Literary vs Genre, Seriously?
A few years back, fellow speculative fiction author Daniel Abraham posted a very witty and amusing ‘Private Letter From Genre To Literature’ (aka “literary fiction”) on SF Signal. (It’s still worth a read if you havena done so already.)
Like everyone else at the time I chuckled quite a bit as I read it—except that even way back then, in the midst of the vasty wilds of 2011, I couldn’t help thinking that even penning such a letter implied a certain cultural cringe from genre to literature. As if, even in jest, the implication is that a genre such as SFF somehow requires the approval of so-called “literary fiction.”
The thing is, you see, to me “literary fiction” is just another genre with its own distinctive tropes, such as—to indulge in broad generalizations, which is what we do when we descend to categories and categorization—narrow plot scope or no plot at all; open, opaque, or ‘none-ending’ endings; an intensive-to-introverted focus on often unsympathetic characters; and the inclusion of gratuitous physical (usually sexual or urination/defecation related) detail as a shorthand for “realism.”
So from my point of view, given “SFF” (for example, although I could equally well discuss “crime” or other styles of literature) and “literary” are both genres with (broad-brush though not exclusive) distinctions of approach, subject matter and style, it seems pointless for one (or practitioners therein) to angst over the notice—or otherwise—of the other. To be honest, I think readers are smart enough to know good storytelling and good writing when they encounter it, regardless of labels and vested interests touting one style of literature or another as “superior.”
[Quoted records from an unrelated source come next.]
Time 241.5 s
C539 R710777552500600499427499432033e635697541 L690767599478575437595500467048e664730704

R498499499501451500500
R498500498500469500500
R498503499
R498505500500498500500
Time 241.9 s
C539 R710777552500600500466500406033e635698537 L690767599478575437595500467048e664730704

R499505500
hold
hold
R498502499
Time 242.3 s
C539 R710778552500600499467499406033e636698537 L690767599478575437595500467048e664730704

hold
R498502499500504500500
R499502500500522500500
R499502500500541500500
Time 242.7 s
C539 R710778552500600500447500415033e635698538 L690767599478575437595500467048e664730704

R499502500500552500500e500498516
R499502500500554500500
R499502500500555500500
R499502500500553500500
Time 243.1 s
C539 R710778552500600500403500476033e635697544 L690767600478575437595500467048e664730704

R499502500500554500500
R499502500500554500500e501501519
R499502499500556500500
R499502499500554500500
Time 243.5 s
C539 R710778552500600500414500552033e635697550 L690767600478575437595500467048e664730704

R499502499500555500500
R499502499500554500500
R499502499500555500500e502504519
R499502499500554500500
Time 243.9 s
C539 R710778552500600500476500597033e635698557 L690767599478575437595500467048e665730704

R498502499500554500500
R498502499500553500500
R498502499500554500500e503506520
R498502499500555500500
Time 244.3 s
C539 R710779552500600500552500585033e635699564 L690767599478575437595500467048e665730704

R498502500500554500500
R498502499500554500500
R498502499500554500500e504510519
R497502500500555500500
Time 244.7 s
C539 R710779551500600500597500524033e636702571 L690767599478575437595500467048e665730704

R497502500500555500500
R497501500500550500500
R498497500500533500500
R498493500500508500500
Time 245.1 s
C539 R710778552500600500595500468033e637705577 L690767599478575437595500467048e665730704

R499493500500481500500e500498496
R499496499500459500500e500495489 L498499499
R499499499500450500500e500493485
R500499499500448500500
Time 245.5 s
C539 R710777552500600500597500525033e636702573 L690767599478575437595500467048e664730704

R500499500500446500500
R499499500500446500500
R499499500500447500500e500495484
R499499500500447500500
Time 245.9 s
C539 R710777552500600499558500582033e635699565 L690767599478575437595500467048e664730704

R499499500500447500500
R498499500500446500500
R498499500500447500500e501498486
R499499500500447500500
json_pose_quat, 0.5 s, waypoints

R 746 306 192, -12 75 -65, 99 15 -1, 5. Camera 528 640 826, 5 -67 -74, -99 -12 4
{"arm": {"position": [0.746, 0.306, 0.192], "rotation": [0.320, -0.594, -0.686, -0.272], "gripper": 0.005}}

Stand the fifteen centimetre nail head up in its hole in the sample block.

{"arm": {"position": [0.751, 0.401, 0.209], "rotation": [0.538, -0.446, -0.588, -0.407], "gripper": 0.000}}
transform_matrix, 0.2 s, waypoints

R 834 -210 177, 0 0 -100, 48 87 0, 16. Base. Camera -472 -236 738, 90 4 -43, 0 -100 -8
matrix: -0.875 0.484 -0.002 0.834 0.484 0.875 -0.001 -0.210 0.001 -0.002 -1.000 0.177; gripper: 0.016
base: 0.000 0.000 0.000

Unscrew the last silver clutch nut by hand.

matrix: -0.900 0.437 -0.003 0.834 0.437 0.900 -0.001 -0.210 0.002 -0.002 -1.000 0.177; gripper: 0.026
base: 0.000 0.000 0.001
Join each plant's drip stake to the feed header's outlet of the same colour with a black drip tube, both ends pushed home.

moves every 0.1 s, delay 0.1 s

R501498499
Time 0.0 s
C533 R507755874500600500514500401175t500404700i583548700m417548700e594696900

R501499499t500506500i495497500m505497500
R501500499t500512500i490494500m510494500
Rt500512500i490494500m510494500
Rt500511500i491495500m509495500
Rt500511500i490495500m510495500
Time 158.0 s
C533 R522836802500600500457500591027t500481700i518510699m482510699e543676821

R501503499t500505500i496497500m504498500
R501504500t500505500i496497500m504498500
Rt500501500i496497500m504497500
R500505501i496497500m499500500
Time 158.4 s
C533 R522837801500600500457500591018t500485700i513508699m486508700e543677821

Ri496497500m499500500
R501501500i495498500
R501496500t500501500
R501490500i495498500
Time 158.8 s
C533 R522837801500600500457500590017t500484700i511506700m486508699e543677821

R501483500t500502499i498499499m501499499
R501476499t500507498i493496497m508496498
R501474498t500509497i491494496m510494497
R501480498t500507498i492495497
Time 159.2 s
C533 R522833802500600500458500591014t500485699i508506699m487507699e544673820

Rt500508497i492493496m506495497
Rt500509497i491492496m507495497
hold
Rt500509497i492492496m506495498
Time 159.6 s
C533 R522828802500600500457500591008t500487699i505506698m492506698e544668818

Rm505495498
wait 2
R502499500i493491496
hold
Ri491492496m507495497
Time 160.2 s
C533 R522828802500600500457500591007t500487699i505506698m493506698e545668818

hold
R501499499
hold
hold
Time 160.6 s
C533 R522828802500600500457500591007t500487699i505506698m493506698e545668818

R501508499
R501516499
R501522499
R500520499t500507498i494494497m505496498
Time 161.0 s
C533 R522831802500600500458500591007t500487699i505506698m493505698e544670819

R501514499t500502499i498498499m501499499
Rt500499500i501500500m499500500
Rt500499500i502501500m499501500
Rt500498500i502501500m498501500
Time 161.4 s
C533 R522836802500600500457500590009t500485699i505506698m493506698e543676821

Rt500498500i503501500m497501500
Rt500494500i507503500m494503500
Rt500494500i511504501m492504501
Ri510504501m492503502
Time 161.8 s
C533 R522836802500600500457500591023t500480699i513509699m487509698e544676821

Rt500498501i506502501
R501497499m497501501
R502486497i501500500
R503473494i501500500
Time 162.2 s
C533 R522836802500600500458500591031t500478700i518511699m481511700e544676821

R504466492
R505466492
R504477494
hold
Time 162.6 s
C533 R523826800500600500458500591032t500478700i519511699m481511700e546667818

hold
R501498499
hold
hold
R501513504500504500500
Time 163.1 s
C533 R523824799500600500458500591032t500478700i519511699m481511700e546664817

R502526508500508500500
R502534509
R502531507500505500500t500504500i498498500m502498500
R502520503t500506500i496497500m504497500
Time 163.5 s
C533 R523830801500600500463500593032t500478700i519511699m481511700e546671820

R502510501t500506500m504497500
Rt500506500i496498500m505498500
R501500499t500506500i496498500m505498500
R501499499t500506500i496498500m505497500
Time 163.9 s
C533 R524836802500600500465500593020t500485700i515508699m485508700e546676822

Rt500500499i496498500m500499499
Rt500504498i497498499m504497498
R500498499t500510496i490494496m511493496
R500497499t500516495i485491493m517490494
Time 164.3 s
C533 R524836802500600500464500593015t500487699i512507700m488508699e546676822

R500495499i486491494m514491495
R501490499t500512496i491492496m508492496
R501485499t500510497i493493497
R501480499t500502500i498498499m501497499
But I think we only see the truly ridiculous nature of the genre vs literary debate if we take “all sorts and conditions” of storytelling and extend the analogy out to the world of those who (potentially might) read the books/stories. That world comprises all “sorts and conditions” of people: not just diverse nations, cultures, religions and ethnicities, but also fat people, thin people; tall people, short people; the fit and the unfit; the hirsute and the bald; the left-handed, the right-handed and the ambidextrous; the fair, the dark and the red-headed; as well as differences of sex and sexual preference… I think (hope!) we know the dangers inherent in trying to pick one element, or combination of elements, in all of this infinite human variety and say: “this is the exemplar, everything else the also-rans.”
Because that would be nonsense, right, we all know it. So why on earth do we keep perpetuating exactly that sort of differentiation with books and the “genre vs literary” circumnavigation of the writing mulberry bush—it sure beats me!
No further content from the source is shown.